La Gabinoteca, además que un restaurante, un agradable lugar de encuentro

Hoy he tenido una mañana un poco ajetreada porque mi cochecillo me ha dejado tirada en mitad de la calle. Un tema del mando y la alarma que me hace a veces piruladas.

Yo había quedado con mi amiga Mar para lo que iba a ser un encuentro cultural: visitar la exposición de obras del Hermitage que se exhibe estos días en el Museo del Prado. Pues no: cambio de planes. Hemos acabado comiendo en La Gabinoteca. No ha sido un mal cambio, aunque nos queda pendiente ver la exposición.

El restaurante La Gabinoteca  (C/ Fernández de la Hoz, 53) es un lugar que trasmite “buen rollo”. Surgió hace sólo unos tres años, pero en sus fogones hay tradición culinaria de la buena, de toda la vida.

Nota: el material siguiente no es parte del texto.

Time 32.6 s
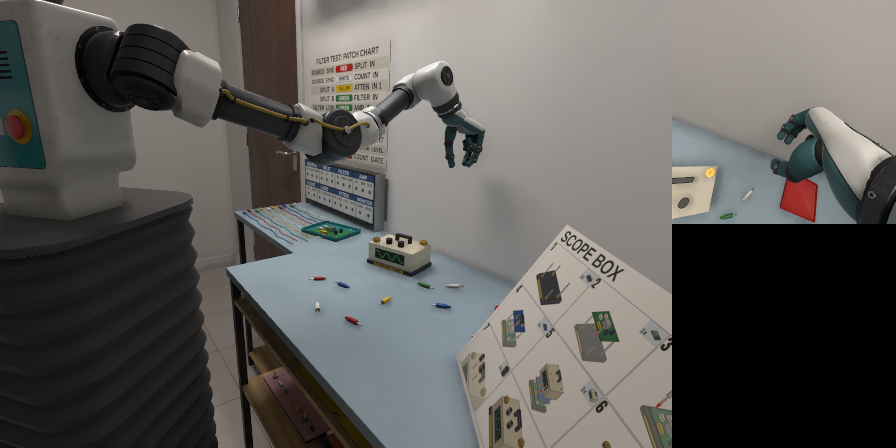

Los hermanos Redruello son miembros de la familia que ha dado al horizonte gastronómico de Madrid sitios tan sólidos como La Ancha o Las Tortillas de Gabino.

Tres amigos - Nino y Santi Redruello y Hussi – han creado un espacio  agradable, moderno y divertido, donde tomar una excelente cocina en formato de tapas.

Se nota que La Gabinoteca es un negocio en el que se miman los detalles: desde la original decoración del restaurante, hasta la variada vajilla, la presentación de los platos, la  elección de las recetas… También se nota el esfuerzo que hacen camareros y personal de cocina para que el cliente se encuentre a gusto.

Hussi, está siempre al loro para que en la sala todo marche como la seda. Se ocupa de los clientes, les aconseja o tiene con ellos una agradable parrafada.

La comida está riquísima: una mezcla de recetas clásicas en pequeñas cantidades y tapas de diseño en las que se combinan variados sabores. Todo ello servido de una forma original y divertida.

Sara, la camarera que atendió nuestra mesa con profesionalidad y simpatía, nos indicó que tenían como platos del día lentejas con perdizjudías verdes rehogadascarrilleras  bacalao a la vizcaína. Todo ello, comida de siempre, pero en pequeñas raciones. Optamos por probar el bacalao, que estaba de muerte, con su tomate frito espeso y sabroso con una fritada de ajos, servido sobre una especie de verdura picante (¿una col?). Buenísimo.

Compartimos también una ensalada de cinco tomate, un papillot de setas y una tosta de corazones de vieira. Todo muy bien cocinado.

Nos llamó la atención el papel con el que se hacía el papillot de setas. Preguntamos y nos dijeron que se trataba de carta fata, un papel de licencia italiana, parecido al celofán, que se puede calentar hasta 230º y que está haciendo furor en restauración porque los alimentos con él cocinados mantienen todo el sabor. Las setas, servidas en este papel, con una yema de huevo dentro, estaban ricas, ricas.

De postre compartimos una crema de queso que está de morirse de buena. Yo me hubiera comido dos más, pero…

Con unas cervezas, pan y agua, salimos a unos 20 € por persona. No está nada mal.

Además, el restaurante está abierto todo el día. Sirve desayunos y aperitivos y ponen unas increíbles copas.